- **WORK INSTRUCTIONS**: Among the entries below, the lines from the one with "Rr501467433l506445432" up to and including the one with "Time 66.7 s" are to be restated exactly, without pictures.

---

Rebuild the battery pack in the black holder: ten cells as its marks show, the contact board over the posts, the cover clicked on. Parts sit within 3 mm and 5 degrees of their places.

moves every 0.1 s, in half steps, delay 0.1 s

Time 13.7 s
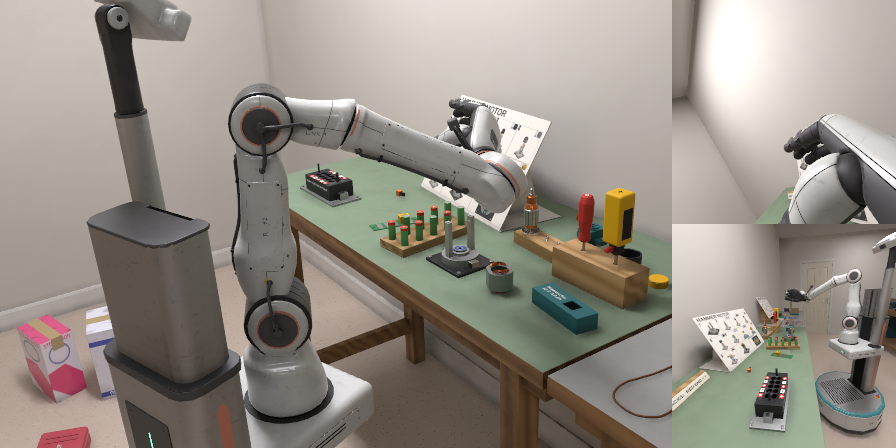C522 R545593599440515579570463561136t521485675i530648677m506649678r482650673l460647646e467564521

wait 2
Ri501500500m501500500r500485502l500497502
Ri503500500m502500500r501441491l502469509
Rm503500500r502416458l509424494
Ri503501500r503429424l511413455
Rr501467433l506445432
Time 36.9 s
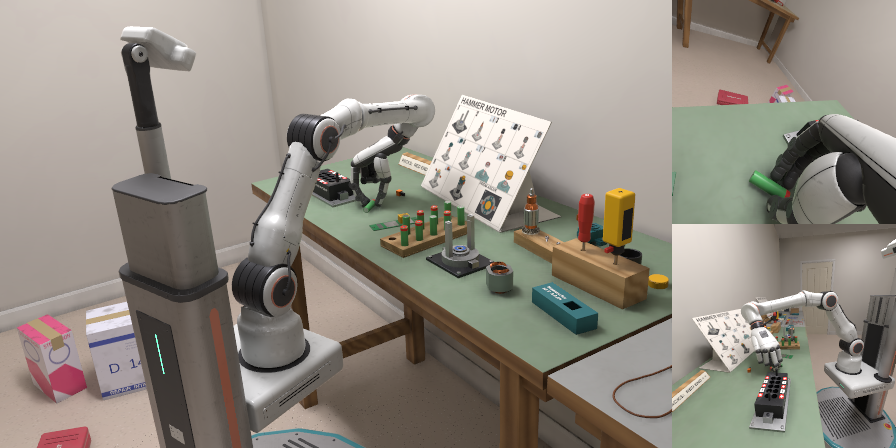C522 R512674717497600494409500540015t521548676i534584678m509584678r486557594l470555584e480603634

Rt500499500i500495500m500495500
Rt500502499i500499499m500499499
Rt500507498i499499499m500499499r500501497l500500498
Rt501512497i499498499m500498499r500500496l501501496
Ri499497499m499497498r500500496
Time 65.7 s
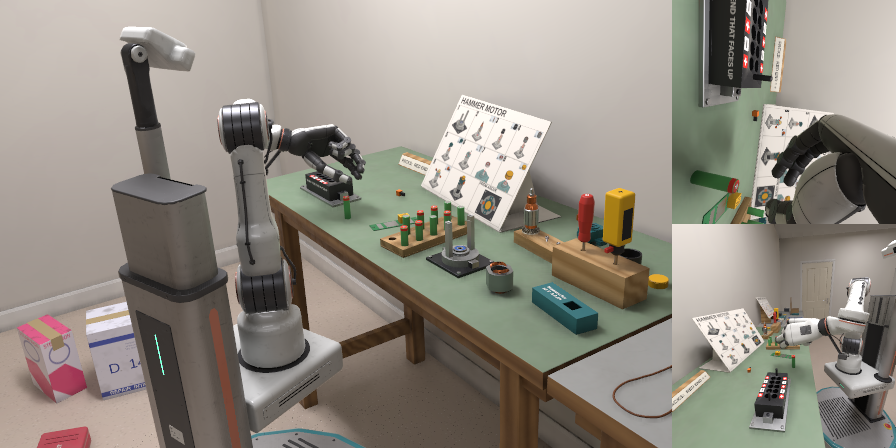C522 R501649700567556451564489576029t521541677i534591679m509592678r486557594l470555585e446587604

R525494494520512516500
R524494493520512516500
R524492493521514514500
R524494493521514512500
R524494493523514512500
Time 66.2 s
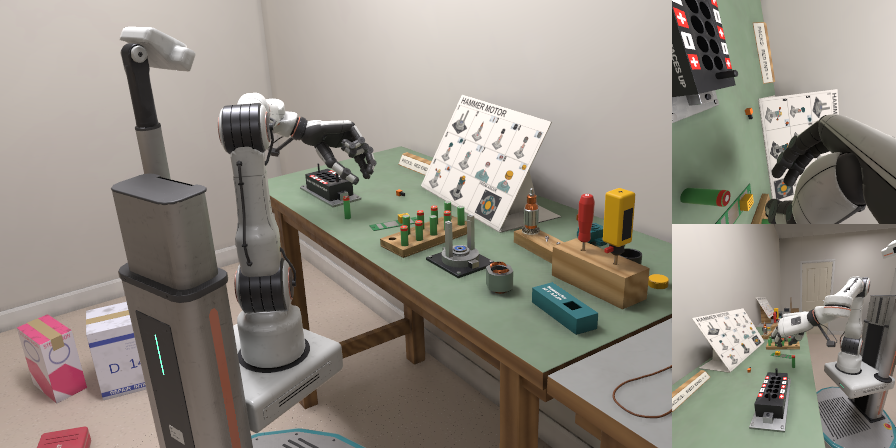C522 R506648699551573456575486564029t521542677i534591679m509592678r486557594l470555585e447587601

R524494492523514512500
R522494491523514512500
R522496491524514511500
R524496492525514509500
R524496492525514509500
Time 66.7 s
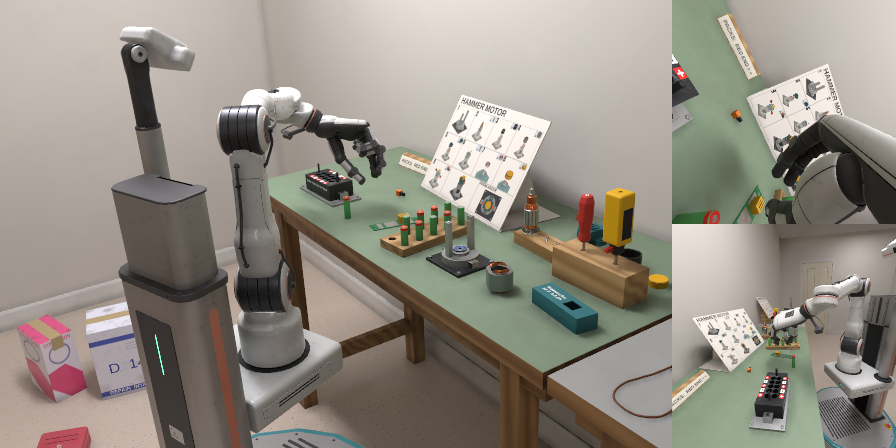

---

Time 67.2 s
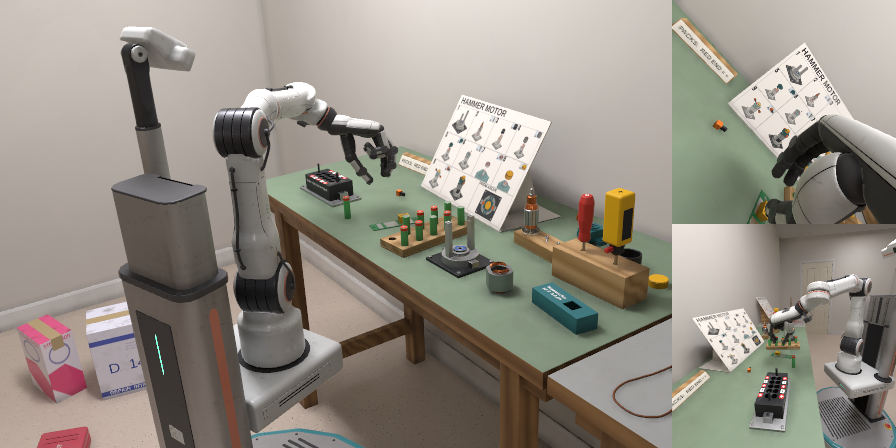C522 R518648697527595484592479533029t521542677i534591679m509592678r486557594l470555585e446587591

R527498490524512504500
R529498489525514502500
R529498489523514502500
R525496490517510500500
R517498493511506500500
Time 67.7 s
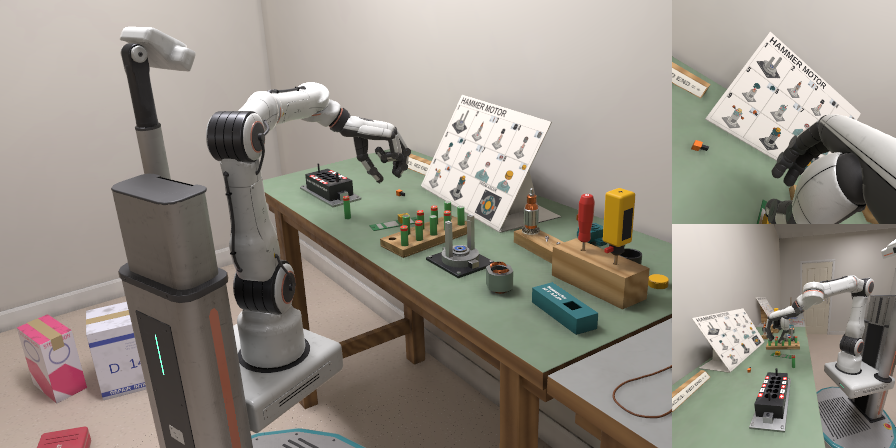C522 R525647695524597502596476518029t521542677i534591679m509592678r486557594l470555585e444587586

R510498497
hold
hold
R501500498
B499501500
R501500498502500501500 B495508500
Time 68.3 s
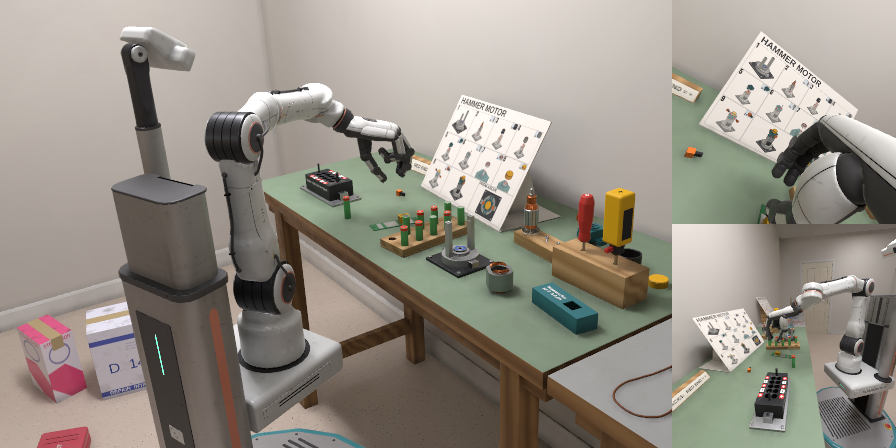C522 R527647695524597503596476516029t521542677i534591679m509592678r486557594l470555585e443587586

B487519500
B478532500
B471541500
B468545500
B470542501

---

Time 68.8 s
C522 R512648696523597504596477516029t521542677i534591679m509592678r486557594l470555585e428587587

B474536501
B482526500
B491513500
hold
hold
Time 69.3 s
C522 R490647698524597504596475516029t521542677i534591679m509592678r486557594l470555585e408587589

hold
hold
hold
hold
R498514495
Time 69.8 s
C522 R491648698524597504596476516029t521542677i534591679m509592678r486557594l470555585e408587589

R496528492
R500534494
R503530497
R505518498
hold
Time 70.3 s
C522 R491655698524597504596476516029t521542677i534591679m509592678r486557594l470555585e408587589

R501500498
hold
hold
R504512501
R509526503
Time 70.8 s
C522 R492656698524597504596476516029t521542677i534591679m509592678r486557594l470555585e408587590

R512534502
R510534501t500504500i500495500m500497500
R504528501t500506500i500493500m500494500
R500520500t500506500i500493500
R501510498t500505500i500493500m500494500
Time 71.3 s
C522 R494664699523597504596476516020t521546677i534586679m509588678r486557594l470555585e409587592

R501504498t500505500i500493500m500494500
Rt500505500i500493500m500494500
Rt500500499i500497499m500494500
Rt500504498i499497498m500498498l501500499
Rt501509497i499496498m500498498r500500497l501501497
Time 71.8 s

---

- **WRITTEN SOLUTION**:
Rr501467433l506445432
Time 36.9 s
C522 R512674717497600494409500540015t521548676i534584678m509584678r486557594l470555584e480603634

Rt500499500i500495500m500495500
Rt500502499i500499499m500499499
Rt500507498i499499499m500499499r500501497l500500498
Rt501512497i499498499m500498499r500500496l501501496
Ri499497499m499497498r500500496
Time 65.7 s
C522 R501649700567556451564489576029t521541677i534591679m509592678r486557594l470555585e446587604

R525494494520512516500
R524494493520512516500
R524492493521514514500
R524494493521514512500
R524494493523514512500
Time 66.2 s
C522 R506648699551573456575486564029t521542677i534591679m509592678r486557594l470555585e447587601

R524494492523514512500
R522494491523514512500
R522496491524514511500
R524496492525514509500
R524496492525514509500
Time 66.7 s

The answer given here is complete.